Après ces paroles ahurissantes, qui plongèrent encore plus dans le vague l’esprit obscur des canaques, le sorcier demanda un tison enflammé et du bois sec. Lorsqu’il eut en main les matériaux nécessaires, il alluma un feu, juste à l’entrée de la caverne. Dès que le feu flamba il le couvrit de feuilles vertes pour en épaissir la fumée, et il attendit le résultat.
La fumée, monta, rampa mollement contre la muraille, lécha les aspérités de la roche, s’enroula aux racines pendantes, et aux lianes grimpantes, s’insinua dans les interstices de la pierre, mais ne voulut point pénétrer dans la caverne. Elle flotta constamment à l’entrée, sans se décider à s’enfoncer dedans.
Et le sorcier de dire aux canaques : « Vous voyez ?… Les diables ne veulent pas laisser entrer la fumée… Quand la fumée va dedans, les diables soufflent pour l’arrêter. »
Le manque d’appel d’air de la grotte protégea le malheureux Tayo gras, il ne fut pas enfumé comme un rat réfugié dans son trou.
Puisqu’il n’y avait pas moyen d’asphyxier le Tayo gras et ainsi l’obliger à sortir de son asile, le sorcier imagina de l’emmurer afin de le forcer à se rendre, lorsqu’il comprendrait que l’évasion n’était plus possible, la nuit, à la faveur du sommeil de ses gardiens.
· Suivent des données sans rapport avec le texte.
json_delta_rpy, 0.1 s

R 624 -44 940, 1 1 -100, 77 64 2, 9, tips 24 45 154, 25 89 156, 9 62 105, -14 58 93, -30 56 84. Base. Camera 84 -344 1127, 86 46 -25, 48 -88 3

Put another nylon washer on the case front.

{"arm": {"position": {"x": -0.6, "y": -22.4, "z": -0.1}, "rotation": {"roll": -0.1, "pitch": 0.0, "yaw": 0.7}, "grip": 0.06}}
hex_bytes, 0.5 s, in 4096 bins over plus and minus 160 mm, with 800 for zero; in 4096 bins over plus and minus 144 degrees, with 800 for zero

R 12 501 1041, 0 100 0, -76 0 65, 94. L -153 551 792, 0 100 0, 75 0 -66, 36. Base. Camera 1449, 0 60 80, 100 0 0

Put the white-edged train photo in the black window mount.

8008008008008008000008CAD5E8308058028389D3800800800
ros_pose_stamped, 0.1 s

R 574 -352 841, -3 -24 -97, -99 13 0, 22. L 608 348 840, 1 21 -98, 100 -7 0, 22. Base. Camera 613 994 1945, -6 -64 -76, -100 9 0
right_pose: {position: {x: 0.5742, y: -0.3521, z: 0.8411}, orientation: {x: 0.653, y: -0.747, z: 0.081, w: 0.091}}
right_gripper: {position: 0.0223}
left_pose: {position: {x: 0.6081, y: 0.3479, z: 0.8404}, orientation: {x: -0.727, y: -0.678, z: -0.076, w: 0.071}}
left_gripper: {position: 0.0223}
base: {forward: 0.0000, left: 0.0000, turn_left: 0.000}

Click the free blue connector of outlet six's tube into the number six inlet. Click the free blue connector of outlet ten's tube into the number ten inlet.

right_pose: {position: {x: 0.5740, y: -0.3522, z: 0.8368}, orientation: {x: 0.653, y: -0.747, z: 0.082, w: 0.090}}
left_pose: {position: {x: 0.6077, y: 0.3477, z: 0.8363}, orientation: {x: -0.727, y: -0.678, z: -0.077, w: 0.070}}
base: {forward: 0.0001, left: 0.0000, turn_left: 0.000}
Les canaques, en adroits quadrumanes, se cramponnèrent aux rochers, s’équilibrèrent sur des points d’appui. Lorsqu’ils furent solidement installés, de mains en mains ils se passèrent les moellons qu’ils ramassaient dans les éboulis. — Les moins peureux, rassurés par la présence du sorcier, disposèrent avec adresse les pierres, en un mur épais qui monta, monta, et bientôt boucha l’entrée de la caverne. — Le Tayo gras était bloqué.
Ce travail achevé, le sorcier, expliqua aux guerriers : Maintenant c’est fini… Si les canaques de Pouapanou viennent vous menacer de leurs armes, et que vous les poursuiviez, le Tayo gras ne pourra profiter de cette occasion pour sortir de son trou et se sauver… Nous le tenons. Dans quelques jours le Tayo gras aura faim, il aura soif… Le Tayo gras viendra taper contre le mur avec un caillou, pour demander à sortir… Vous allez rester là, dans la forêt, devant les rochers pour le veiller, et l’attendre… Les guerriers qui sont à Pouapanou vous apporteront des ignames, des bananes, et des poissons, tout ça pour vous, pour manger.
Moi, je vais aller à Bondé parler au Grand Chef et à tous les vieux qui sont là-bas, parce qu’il y a des canaques qui ont fait mauvais dans la guerre… C’est pour ça que le Tayo gras a pu s’échapper de sa case de Pouapanou. Maintenant Téama le Chef mort, et les diables, sont en colère. Moi, je vais aller parler avec eux, dans les banians de la rivière. Puis s’adressant plus particulièrement au Chef de guerre :
Le grand Chef de Bondé, il a dit que si vous n’ameniez pas Tchiaom le Tayo gras, il ne fallait pas venir à Bondé, parce que les bourreaux allaient tuer dix de vous. Comme ça, partir d’ici, c’est pas bon.
Après ces paroles qui entretenaient la crainte chez les guerriers, le vieux sorcier s’éloigna suivi de ses gardes de corps.
Et la horde docile des canaques resta là, dans le cirque de rochers, sous les arbres, à surveiller la muraille derrière laquelle dormait le Tayo gras. Un service de ravitaillement s’organisa depuis les cultures de la tribu envahie jusqu’aux forêts de l’Ignambi.
Après s’être rendu compte du trop grand nombre de leurs ennemis, devant l’impossibilité de la lutte, la peuplade de Pouapanou avait quitté la région, en abandonnant son Tayo gras.